The result of the specified select statement is output as a data frame.
If a vector of sql statements is given as x
then the result of
the last one is returned. If the x
and connection
arguments are missing then it returns a new connection and also places
this connection in the option sqldf.connection
.
If row.names = TRUE
is used then
any NATURAL JOIN
will make use of it which may not be what was
intended.
3/2 and 3.0/2 are the same in R but in SQLite the first one causes integer arithmetic to be used whereas the second using floating point. Thus both evaluate to 1.5 in R but they evaluate to 1 and 1.5 respectively in SQLite.
The dbWriteTable
/sqliteImportFile
routines that sqldf uses to transfer files to the data base are intended for speed and they are not as flexible as read.table
. Also they have slightly different defaults. (If more flexible input is needed use the slower read.table
to read the data into a data frame instead of reading directly from a file.) The default for sep
is sep = ","
. If the first row of the file has one fewer entry than subsequent ones then it is assumed that header <- row.names <- TRUE
and otherwise that header <- row.names <- FALSE
. The header
can be forced to header <- TRUE
by specifying file.format = list(header = TRUE)
as an argument to sqldf.
sep
and row.names
are other file.format
subarguments. Also, one limitation with .csv files is that quotes are not regarded as special within files so a comma within a data field such as "Smith, James"

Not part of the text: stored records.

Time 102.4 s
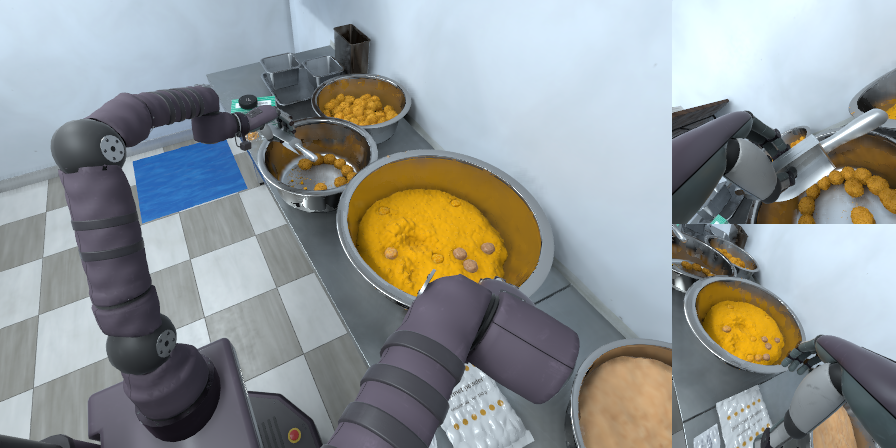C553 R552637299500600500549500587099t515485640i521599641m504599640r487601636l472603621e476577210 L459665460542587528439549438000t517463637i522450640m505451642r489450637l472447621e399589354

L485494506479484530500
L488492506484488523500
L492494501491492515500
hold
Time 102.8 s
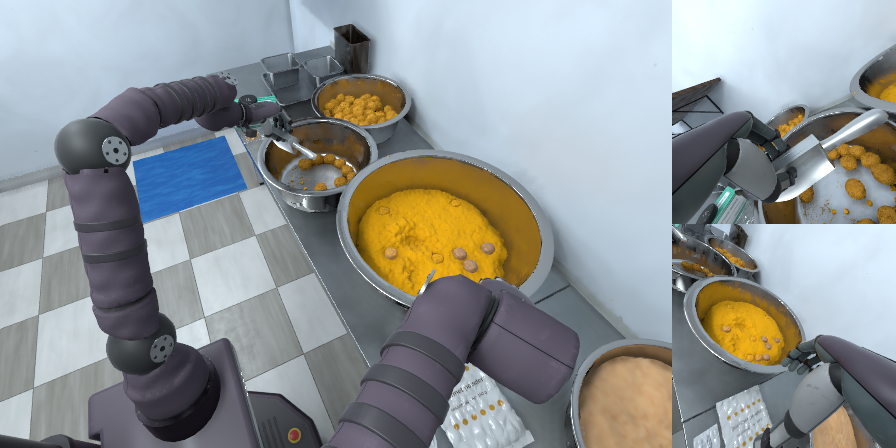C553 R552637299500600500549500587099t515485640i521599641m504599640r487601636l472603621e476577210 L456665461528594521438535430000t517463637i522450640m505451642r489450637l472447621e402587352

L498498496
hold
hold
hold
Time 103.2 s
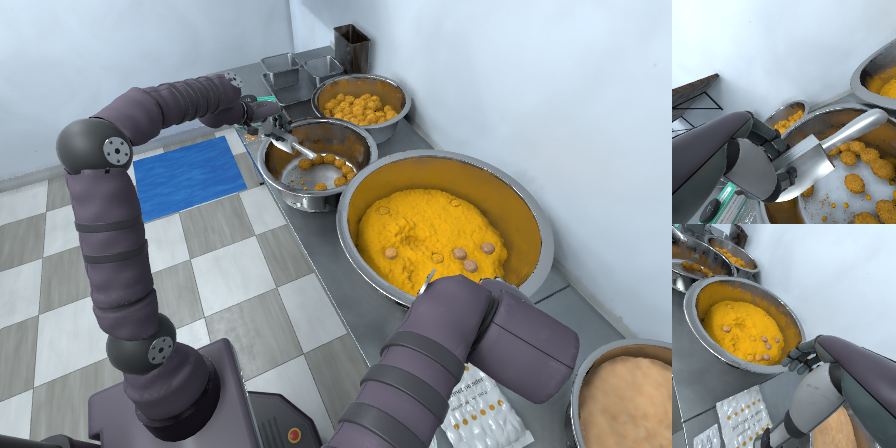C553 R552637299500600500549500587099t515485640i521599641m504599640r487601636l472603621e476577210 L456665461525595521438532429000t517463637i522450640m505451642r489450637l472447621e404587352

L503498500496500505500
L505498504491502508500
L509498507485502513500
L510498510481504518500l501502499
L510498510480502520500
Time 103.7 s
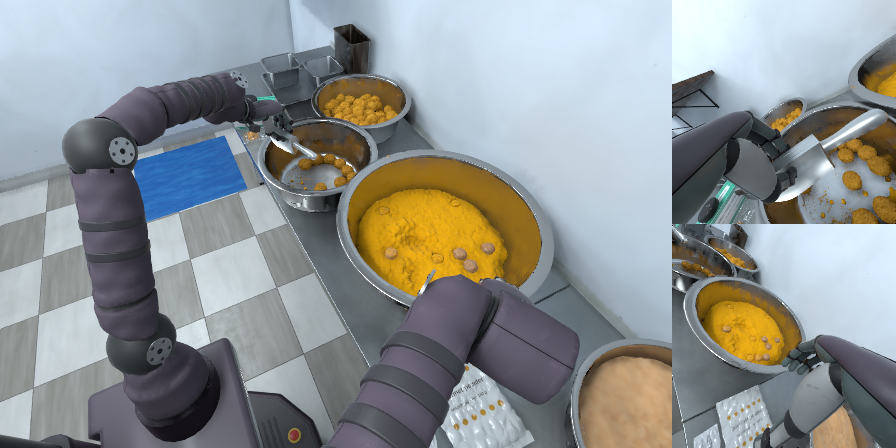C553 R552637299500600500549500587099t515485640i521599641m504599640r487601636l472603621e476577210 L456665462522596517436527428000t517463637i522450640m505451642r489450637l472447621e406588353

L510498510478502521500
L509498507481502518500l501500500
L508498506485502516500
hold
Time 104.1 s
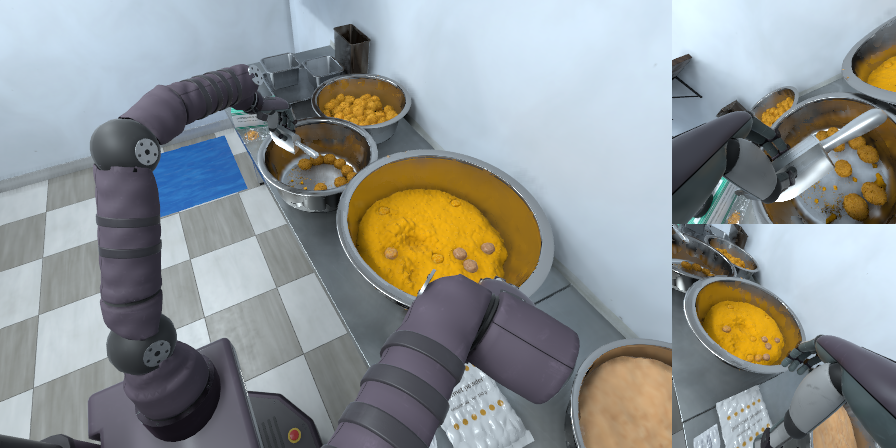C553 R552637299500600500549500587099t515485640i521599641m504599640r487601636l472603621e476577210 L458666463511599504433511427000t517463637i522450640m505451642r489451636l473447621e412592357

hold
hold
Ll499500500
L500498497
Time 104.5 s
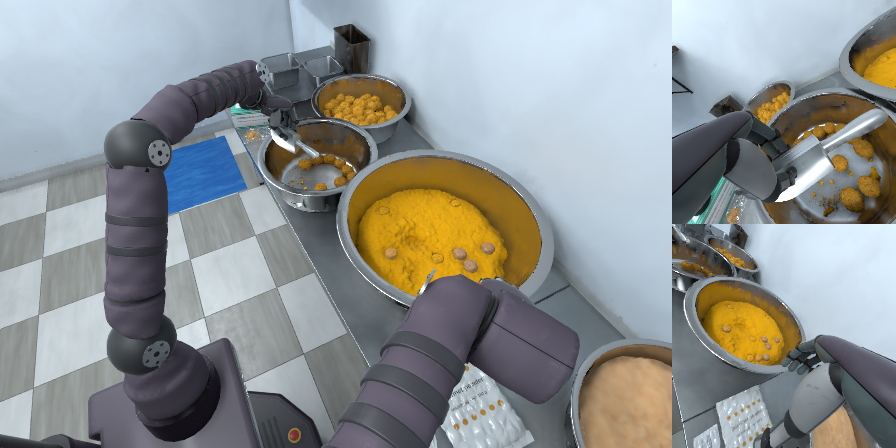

would be regarded as a field delimiter and the quotes would be entered as part of the data which probably is not what is intended.
Typically the SQL result will have the same data as the analogous
non-database R
code manipulations using data frames
but may differ in row names and other attributes. In the
examples below we use identical
in those cases where the two
results are the same in all respects or set the row names to NULL
if they would have otherwise differed only in row names or use
all.equal
if the data portion is the same but attributes aside
from row names differ.
On MySQL the database must pre-exist. Create a c:\my.ini
or %MYSQL_HOME%\my.ini
file on Windows or a /etc/my.cnf
file on UNIX to contain information about the database. This file may
specify the username, password and port. The password
can be omitted if one has not been set. If using a standard port
setup then the port
can be omitted as well.
The database is taken from the dbname
argument of the sqldf
command or if not set from getOption("sqldf.dbname")
or if that option
is not set it is assumed to be "test"
.
Note that MySQL does not use the user
, password
, host
and codeport arguments of sqldf.
See http://dev.mysql.com/doc/refman/5.6/en/option-files.html for
additional locations that the configuration files can be placed as well
as other information.
If getOption("sqldf.dll")
is specified
then the named dll will be loaded as an SQLite loadable extension.
This is in addition to the extension functions included with RSQLite.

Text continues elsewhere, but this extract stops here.